После школы Юра, не делая решительных шагов к сближению, искусно поддерживал их отношения на той грани, на которой они установились: иногда звонил, звал в кино или в ресторан, заходил, когда собиралась вся компания. Обняв Лену в коридоре, Юра перешел эту грань. Неожиданно, грубо, но с той решительностью, которая покоряет такие натуры.
Несколько дней она ждала его звонка и, не дождавшись, позвонила сама, просто так, как они обычно звонили друг другу. У нее был ровный голос, она старалась четко произносить окончания слов, обдумывая ударения, и говорила медленно, даже по телефону чувствовалась ее застенчивая улыбка. Но Юра ждал звонка.

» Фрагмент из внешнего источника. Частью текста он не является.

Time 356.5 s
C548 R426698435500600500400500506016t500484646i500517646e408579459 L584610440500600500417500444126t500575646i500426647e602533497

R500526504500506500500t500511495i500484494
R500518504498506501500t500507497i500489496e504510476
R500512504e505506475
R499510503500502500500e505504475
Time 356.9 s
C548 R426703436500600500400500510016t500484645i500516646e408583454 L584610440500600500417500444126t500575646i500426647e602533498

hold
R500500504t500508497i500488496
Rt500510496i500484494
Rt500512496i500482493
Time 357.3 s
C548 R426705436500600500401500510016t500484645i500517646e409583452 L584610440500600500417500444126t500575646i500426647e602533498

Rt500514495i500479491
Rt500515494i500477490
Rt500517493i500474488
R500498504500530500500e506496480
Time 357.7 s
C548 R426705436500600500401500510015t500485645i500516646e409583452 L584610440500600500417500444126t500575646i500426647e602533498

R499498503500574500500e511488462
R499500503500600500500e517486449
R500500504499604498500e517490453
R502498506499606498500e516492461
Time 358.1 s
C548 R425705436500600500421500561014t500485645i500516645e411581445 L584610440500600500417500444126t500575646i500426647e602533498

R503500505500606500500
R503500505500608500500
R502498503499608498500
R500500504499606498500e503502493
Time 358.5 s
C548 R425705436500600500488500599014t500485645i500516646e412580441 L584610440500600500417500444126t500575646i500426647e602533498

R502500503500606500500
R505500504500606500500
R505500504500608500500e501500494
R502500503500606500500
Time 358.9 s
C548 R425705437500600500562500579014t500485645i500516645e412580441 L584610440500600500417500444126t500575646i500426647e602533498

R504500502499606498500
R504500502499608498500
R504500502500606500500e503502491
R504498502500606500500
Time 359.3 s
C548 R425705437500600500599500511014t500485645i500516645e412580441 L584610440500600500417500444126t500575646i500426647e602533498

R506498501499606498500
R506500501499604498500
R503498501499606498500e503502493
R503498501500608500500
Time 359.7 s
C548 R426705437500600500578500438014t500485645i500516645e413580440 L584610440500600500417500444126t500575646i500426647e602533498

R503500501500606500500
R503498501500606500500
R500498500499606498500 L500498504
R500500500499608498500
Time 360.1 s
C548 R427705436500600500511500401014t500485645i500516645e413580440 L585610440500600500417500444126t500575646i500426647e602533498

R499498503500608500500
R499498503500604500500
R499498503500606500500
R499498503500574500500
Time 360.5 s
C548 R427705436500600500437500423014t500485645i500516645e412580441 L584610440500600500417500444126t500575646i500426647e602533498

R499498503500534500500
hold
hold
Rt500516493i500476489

– Я сам собирался звонить тебе. У меня на шестое два билета в Деловой клуб. Будут танцы. Пойдем?
– Конечно.
Шестого ноября вечером он зашел за ней. Она вышла к нему в длинном вечернем платье, голубовато-зеленом, с коротким шлейфом. От нее пахло незнакомыми духами, в черных гладких волосах блестела нитка жемчуга – женщина совсем из другой жизни, пронзительно красивая и эффектная. Только улыбка была по-прежнему застенчивая, этой улыбкой она как бы спрашивала Юру, нравится ли она ему и понимает ли, что оделась она так ради него.